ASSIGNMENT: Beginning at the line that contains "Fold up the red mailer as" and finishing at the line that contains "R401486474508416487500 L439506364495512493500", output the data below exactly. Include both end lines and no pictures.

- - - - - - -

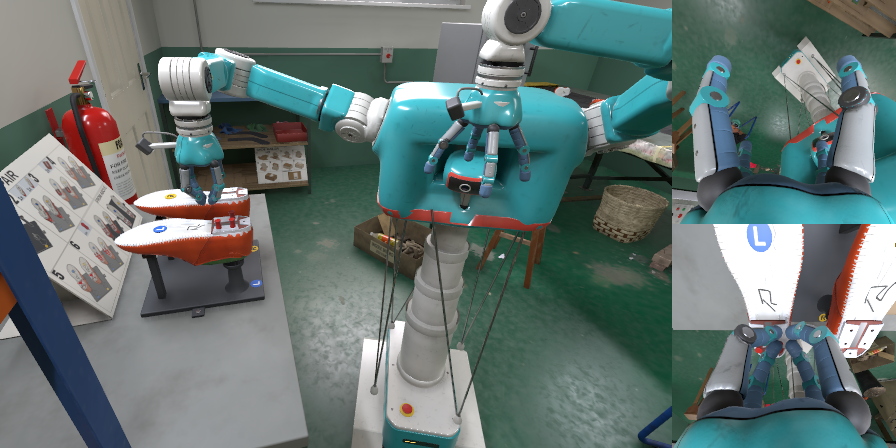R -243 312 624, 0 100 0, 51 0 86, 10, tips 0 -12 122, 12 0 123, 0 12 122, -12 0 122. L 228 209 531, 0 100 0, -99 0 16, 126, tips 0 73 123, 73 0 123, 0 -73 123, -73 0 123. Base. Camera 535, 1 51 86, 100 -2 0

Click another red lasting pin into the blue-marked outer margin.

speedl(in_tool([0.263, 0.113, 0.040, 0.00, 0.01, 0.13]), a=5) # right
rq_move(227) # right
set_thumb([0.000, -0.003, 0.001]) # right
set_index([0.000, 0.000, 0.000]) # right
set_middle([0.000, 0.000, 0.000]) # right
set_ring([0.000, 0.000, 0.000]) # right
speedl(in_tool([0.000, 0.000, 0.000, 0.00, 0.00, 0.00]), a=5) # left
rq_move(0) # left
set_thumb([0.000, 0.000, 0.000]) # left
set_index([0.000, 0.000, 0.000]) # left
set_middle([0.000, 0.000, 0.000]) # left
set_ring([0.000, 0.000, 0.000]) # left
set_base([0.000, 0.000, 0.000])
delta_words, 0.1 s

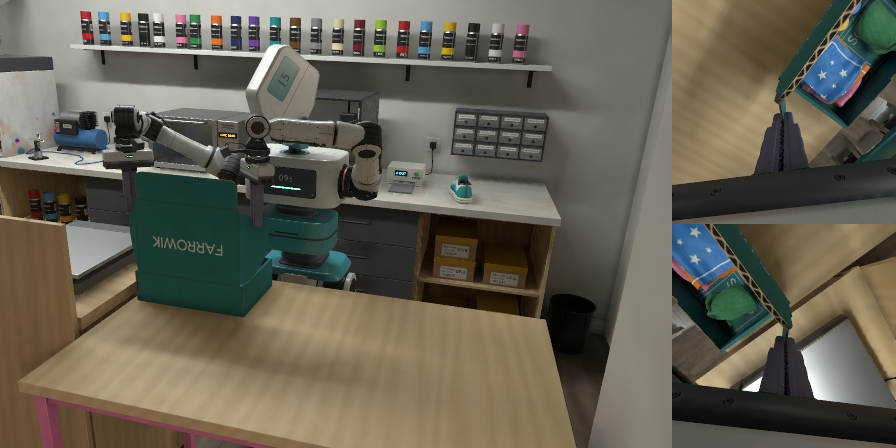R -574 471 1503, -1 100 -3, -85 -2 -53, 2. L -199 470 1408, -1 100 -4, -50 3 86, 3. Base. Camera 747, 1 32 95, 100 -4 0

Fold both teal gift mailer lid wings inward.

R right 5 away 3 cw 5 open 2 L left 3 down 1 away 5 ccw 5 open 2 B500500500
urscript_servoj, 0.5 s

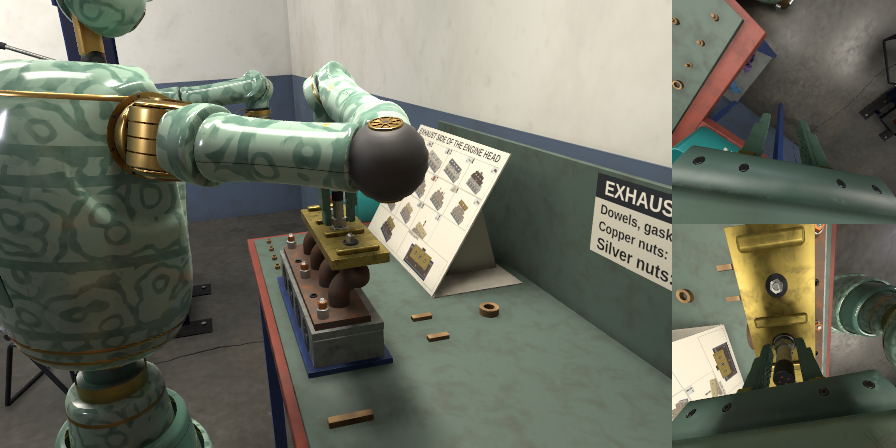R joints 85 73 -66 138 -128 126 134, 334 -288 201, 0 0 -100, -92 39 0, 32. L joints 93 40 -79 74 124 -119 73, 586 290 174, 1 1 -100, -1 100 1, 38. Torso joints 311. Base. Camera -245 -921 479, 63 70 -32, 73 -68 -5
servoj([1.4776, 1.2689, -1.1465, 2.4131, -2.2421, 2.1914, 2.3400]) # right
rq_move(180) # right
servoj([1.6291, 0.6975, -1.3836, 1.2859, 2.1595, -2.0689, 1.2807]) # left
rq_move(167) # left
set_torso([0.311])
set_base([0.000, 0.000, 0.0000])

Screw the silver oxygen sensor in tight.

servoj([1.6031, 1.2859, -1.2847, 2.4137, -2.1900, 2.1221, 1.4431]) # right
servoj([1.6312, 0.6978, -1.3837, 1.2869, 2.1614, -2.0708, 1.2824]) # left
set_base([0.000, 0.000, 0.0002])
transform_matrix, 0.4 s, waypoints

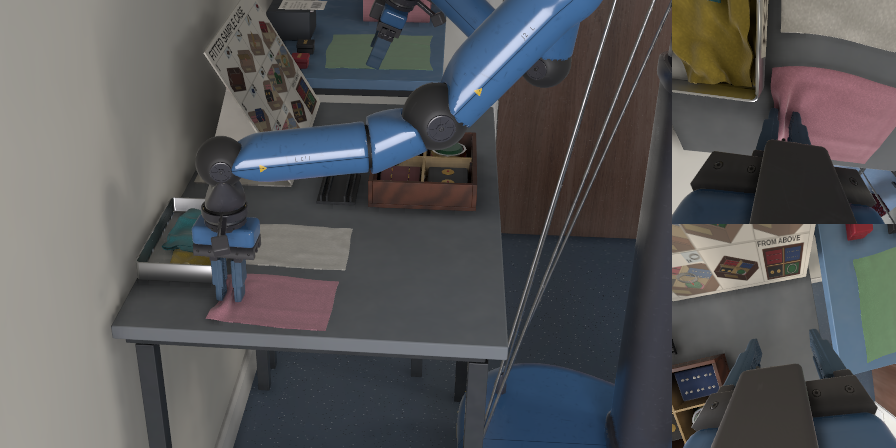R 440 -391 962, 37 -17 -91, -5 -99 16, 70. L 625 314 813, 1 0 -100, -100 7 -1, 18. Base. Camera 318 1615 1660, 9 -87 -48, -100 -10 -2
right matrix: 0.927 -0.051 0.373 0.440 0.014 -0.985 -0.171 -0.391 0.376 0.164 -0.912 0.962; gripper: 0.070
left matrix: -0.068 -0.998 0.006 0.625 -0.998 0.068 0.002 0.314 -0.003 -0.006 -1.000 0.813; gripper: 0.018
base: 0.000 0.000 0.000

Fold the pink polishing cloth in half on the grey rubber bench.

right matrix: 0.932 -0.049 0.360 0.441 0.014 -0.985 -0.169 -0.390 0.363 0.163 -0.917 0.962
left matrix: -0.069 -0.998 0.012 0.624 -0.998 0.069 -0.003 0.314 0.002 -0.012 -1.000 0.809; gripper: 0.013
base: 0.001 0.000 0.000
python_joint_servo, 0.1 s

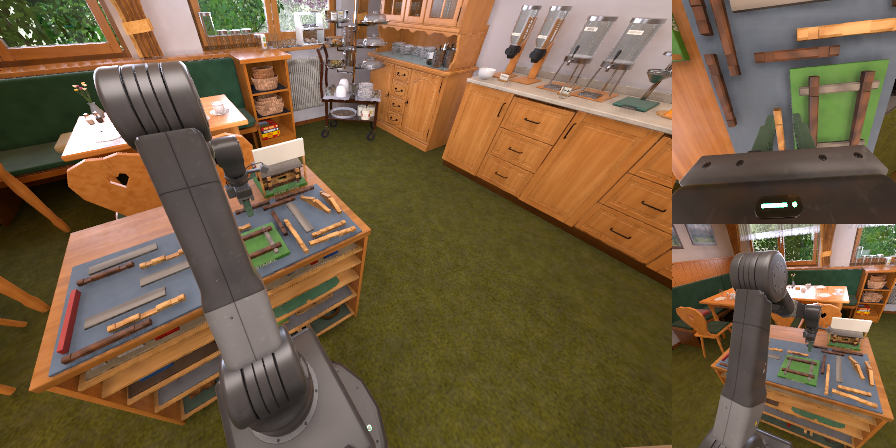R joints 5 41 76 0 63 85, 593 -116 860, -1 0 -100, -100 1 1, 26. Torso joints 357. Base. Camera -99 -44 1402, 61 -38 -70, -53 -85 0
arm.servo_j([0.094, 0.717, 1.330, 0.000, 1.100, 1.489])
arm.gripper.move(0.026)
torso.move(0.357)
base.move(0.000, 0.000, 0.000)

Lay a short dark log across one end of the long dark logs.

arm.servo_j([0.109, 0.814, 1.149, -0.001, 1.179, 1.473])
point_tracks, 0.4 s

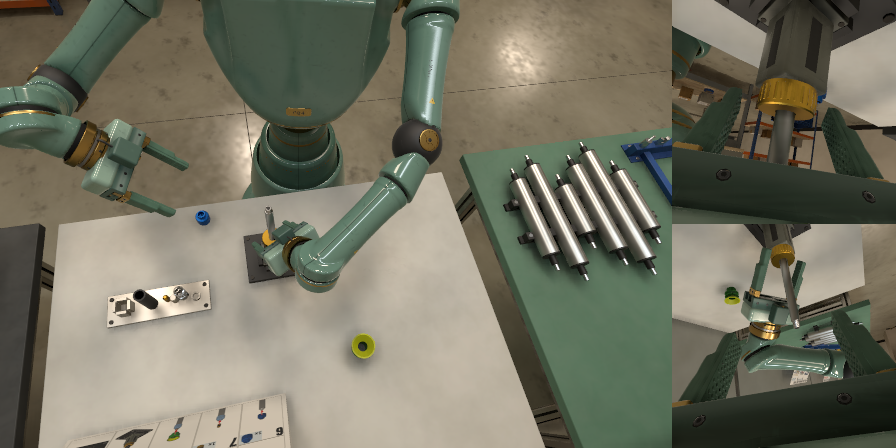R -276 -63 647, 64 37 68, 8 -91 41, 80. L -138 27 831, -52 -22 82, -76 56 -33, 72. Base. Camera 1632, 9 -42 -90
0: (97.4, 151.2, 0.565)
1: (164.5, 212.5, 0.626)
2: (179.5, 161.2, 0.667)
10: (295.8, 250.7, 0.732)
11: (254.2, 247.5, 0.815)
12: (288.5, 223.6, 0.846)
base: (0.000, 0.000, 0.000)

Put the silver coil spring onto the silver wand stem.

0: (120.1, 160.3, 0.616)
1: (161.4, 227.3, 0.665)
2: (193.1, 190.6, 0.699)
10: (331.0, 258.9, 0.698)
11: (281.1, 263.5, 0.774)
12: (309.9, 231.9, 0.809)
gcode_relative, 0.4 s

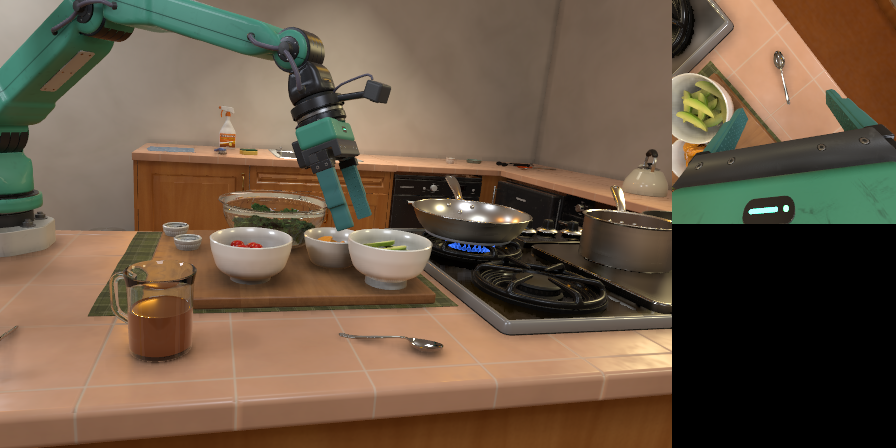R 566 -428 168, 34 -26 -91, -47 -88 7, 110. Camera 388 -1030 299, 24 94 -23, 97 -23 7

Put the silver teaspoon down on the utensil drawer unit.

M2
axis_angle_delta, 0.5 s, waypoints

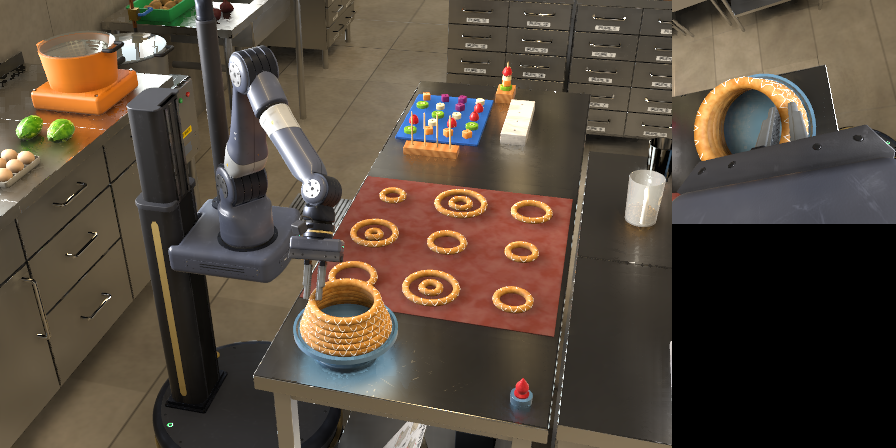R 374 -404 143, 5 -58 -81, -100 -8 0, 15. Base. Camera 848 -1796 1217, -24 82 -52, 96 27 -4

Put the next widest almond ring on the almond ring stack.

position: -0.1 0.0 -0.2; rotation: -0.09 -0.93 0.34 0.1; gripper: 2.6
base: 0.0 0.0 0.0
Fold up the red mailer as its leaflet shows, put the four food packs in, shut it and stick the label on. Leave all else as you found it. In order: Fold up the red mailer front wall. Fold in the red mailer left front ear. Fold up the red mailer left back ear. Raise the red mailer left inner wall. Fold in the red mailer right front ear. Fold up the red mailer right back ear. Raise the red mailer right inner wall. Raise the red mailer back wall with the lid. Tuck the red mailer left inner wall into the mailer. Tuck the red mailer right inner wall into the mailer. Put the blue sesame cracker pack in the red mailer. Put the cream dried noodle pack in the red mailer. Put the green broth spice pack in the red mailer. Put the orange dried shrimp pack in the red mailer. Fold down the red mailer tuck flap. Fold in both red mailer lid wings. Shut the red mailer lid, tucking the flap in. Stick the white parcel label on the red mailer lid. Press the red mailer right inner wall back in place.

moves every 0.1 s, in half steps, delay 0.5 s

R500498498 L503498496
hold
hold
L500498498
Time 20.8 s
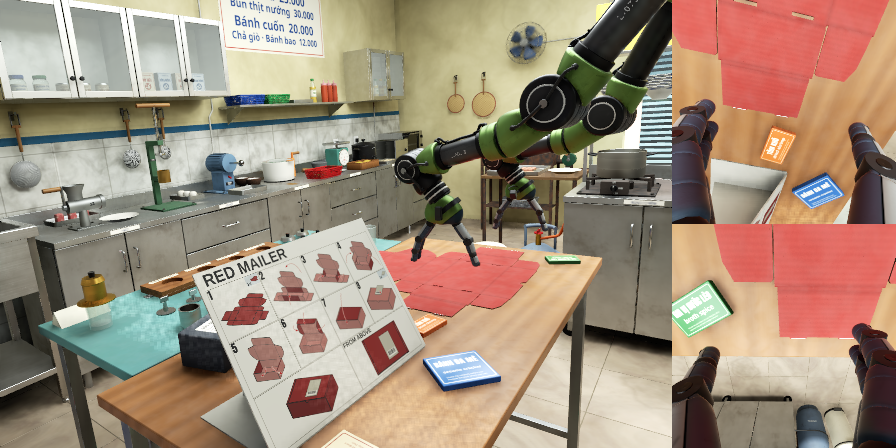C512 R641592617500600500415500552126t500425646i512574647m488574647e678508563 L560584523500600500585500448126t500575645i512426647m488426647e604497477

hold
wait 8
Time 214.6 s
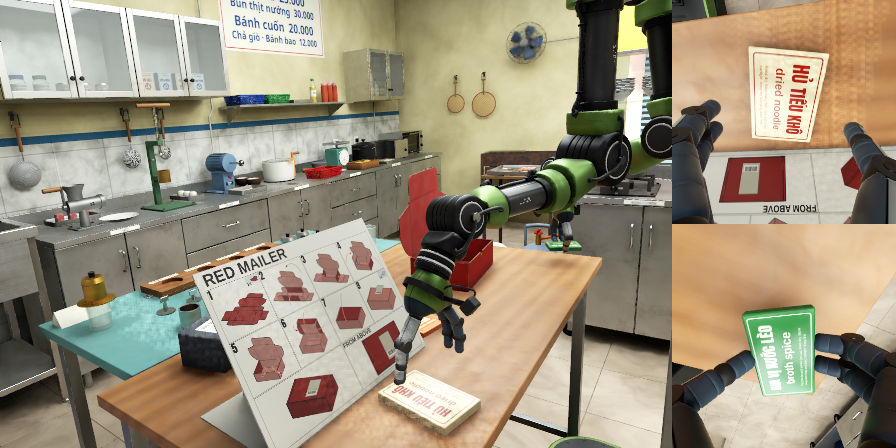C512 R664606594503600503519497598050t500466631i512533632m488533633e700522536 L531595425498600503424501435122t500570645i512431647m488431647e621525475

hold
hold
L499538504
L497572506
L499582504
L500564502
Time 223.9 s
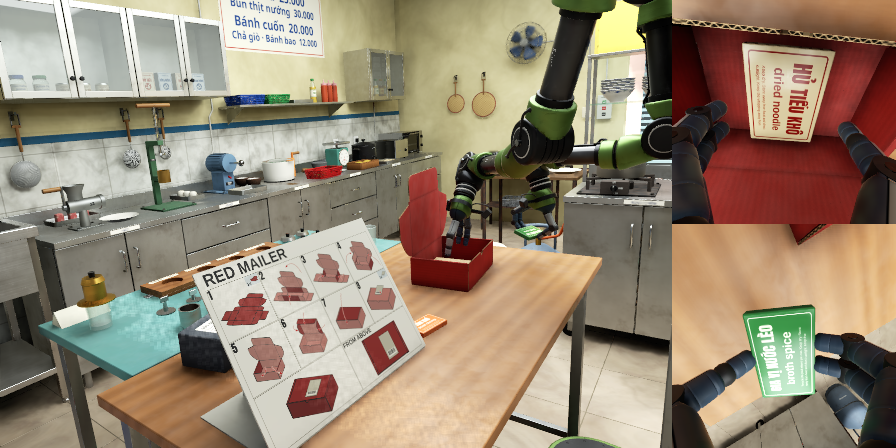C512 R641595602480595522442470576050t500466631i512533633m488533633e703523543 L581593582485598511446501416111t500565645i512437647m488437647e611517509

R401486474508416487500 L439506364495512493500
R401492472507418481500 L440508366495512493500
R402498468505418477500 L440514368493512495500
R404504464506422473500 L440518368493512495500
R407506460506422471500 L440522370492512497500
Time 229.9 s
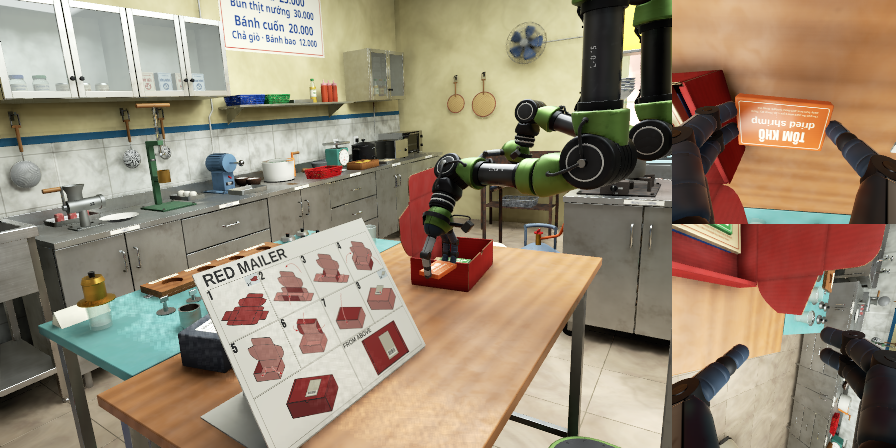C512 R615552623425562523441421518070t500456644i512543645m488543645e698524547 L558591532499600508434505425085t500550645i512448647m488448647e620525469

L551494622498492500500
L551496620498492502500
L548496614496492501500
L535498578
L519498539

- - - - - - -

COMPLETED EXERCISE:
Fold up the red mailer as its leaflet shows, put the four food packs in, shut it and stick the label on. Leave all else as you found it. In order: Fold up the red mailer front wall. Fold in the red mailer left front ear. Fold up the red mailer left back ear. Raise the red mailer left inner wall. Fold in the red mailer right front ear. Fold up the red mailer right back ear. Raise the red mailer right inner wall. Raise the red mailer back wall with the lid. Tuck the red mailer left inner wall into the mailer. Tuck the red mailer right inner wall into the mailer. Put the blue sesame cracker pack in the red mailer. Put the cream dried noodle pack in the red mailer. Put the green broth spice pack in the red mailer. Put the orange dried shrimp pack in the red mailer. Fold down the red mailer tuck flap. Fold in both red mailer lid wings. Shut the red mailer lid, tucking the flap in. Stick the white parcel label on the red mailer lid. Press the red mailer right inner wall back in place.

moves every 0.1 s, in half steps, delay 0.5 s

R500498498 L503498496
hold
hold
L500498498
Time 20.8 s
C512 R641592617500600500415500552126t500425646i512574647m488574647e678508563 L560584523500600500585500448126t500575645i512426647m488426647e604497477

hold
wait 8
Time 214.6 s
C512 R664606594503600503519497598050t500466631i512533632m488533633e700522536 L531595425498600503424501435122t500570645i512431647m488431647e621525475

hold
hold
L499538504
L497572506
L499582504
L500564502
Time 223.9 s
C512 R641595602480595522442470576050t500466631i512533633m488533633e703523543 L581593582485598511446501416111t500565645i512437647m488437647e611517509

R401486474508416487500 L439506364495512493500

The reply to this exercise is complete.